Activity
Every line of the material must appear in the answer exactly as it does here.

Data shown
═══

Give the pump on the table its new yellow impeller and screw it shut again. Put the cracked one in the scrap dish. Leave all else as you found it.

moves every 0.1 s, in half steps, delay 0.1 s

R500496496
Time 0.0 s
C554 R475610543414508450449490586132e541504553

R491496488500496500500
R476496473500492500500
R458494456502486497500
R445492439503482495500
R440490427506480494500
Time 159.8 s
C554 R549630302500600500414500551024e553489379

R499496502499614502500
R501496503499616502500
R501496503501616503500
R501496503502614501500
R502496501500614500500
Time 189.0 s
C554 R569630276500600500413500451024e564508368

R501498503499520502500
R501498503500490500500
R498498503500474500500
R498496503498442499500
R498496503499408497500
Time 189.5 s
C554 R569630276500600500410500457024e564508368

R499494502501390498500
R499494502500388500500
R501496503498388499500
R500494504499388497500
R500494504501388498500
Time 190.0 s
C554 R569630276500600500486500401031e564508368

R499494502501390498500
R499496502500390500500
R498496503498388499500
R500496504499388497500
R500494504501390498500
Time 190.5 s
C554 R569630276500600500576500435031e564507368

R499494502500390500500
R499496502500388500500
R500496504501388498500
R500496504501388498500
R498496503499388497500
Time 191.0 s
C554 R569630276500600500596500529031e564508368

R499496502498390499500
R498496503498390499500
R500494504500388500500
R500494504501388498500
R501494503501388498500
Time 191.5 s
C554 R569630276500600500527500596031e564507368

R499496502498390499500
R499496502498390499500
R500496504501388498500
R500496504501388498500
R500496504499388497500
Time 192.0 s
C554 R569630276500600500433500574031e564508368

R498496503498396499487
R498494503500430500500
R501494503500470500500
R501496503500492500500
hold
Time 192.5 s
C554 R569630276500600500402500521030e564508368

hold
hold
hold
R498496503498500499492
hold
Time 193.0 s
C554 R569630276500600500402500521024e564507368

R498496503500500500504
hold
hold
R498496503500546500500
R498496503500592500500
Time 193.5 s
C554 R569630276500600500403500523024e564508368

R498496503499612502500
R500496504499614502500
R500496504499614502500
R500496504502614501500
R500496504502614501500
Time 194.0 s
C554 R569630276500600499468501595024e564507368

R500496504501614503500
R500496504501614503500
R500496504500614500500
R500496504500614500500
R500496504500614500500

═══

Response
Give the pump on the table its new yellow impeller and screw it shut again. Put the cracked one in the scrap dish. Leave all else as you found it.

moves every 0.1 s, in half steps, delay 0.1 s

R500496496
Time 0.0 s
C554 R475610543414508450449490586132e541504553

R491496488500496500500
R476496473500492500500
R458494456502486497500
R445492439503482495500
R440490427506480494500
Time 159.8 s
C554 R549630302500600500414500551024e553489379

R499496502499614502500
R501496503499616502500
R501496503501616503500
R501496503502614501500
R502496501500614500500
Time 189.0 s
C554 R569630276500600500413500451024e564508368

R501498503499520502500
R501498503500490500500
R498498503500474500500
R498496503498442499500
R498496503499408497500
Time 189.5 s
C554 R569630276500600500410500457024e564508368

R499494502501390498500
R499494502500388500500
R501496503498388499500
R500494504499388497500
R500494504501388498500
Time 190.0 s
C554 R569630276500600500486500401031e564508368

R499494502501390498500
R499496502500390500500
R498496503498388499500
R500496504499388497500
R500494504501390498500
Time 190.5 s
C554 R569630276500600500576500435031e564507368

R499494502500390500500
R499496502500388500500
R500496504501388498500
R500496504501388498500
R498496503499388497500
Time 191.0 s
C554 R569630276500600500596500529031e564508368

R499496502498390499500
R498496503498390499500
R500494504500388500500
R500494504501388498500
R501494503501388498500
Time 191.5 s
C554 R569630276500600500527500596031e564507368

R499496502498390499500
R499496502498390499500
R500496504501388498500
R500496504501388498500
R500496504499388497500
Time 192.0 s
C554 R569630276500600500433500574031e564508368

R498496503498396499487
R498494503500430500500
R501494503500470500500
R501496503500492500500
hold
Time 192.5 s
C554 R569630276500600500402500521030e564508368

hold
hold
hold
R498496503498500499492
hold
Time 193.0 s
C554 R569630276500600500402500521024e564507368

R498496503500500500504
hold
hold
R498496503500546500500
R498496503500592500500
Time 193.5 s
C554 R569630276500600500403500523024e564508368

R498496503499612502500
R500496504499614502500
R500496504499614502500
R500496504502614501500
R500496504502614501500
Time 194.0 s
C554 R569630276500600499468501595024e564507368

R500496504501614503500
R500496504501614503500
R500496504500614500500
R500496504500614500500
R500496504500614500500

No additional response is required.